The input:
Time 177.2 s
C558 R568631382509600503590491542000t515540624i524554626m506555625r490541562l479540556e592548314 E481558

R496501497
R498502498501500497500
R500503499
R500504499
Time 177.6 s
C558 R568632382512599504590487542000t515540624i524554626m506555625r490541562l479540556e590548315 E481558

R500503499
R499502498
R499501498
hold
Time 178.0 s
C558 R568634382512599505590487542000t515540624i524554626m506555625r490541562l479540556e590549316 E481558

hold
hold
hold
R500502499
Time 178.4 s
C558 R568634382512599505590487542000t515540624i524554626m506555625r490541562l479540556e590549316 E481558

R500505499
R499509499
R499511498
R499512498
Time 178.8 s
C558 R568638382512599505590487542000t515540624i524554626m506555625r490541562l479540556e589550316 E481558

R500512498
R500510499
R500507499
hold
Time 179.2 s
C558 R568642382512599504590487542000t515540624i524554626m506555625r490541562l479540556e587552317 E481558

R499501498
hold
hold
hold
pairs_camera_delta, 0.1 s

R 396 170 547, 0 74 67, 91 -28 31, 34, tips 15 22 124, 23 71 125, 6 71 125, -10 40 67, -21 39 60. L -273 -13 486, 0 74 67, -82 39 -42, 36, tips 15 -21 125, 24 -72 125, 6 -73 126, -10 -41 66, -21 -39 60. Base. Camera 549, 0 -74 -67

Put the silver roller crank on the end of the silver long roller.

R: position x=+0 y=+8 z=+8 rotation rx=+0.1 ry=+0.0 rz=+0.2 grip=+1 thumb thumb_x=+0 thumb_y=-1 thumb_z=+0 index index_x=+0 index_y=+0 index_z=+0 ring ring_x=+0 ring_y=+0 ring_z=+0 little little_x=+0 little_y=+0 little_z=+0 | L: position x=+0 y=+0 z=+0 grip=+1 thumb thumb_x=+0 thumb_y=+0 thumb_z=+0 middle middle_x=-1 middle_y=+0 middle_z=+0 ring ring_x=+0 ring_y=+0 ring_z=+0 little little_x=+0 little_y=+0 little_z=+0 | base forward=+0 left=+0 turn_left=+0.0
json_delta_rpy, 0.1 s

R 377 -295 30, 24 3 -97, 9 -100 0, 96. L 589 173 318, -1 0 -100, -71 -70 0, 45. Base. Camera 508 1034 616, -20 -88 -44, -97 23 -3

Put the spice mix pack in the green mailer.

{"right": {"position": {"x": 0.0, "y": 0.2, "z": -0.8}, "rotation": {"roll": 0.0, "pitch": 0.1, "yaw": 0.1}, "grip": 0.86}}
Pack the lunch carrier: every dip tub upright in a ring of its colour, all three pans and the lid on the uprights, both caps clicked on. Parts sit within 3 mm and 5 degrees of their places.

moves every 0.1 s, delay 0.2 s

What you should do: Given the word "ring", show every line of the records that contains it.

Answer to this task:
R: position x=+0 y=+8 z=+8 rotation rx=+0.1 ry=+0.0 rz=+0.2 grip=+1 thumb thumb_x=+0 thumb_y=-1 thumb_z=+0 index index_x=+0 index_y=+0 index_z=+0 ring ring_x=+0 ring_y=+0 ring_z=+0 little little_x=+0 little_y=+0 little_z=+0 | L: position x=+0 y=+0 z=+0 grip=+1 thumb thumb_x=+0 thumb_y=+0 thumb_z=+0 middle middle_x=-1 middle_y=+0 middle_z=+0 ring ring_x=+0 ring_y=+0 ring_z=+0 little little_x=+0 little_y=+0 little_z=+0 | base forward=+0 left=+0 turn_left=+0.0
Pack the lunch carrier: every dip tub upright in a ring of its colour, all three pans and the lid on the uprights, both caps clicked on. Parts sit within 3 mm and 5 degrees of their places.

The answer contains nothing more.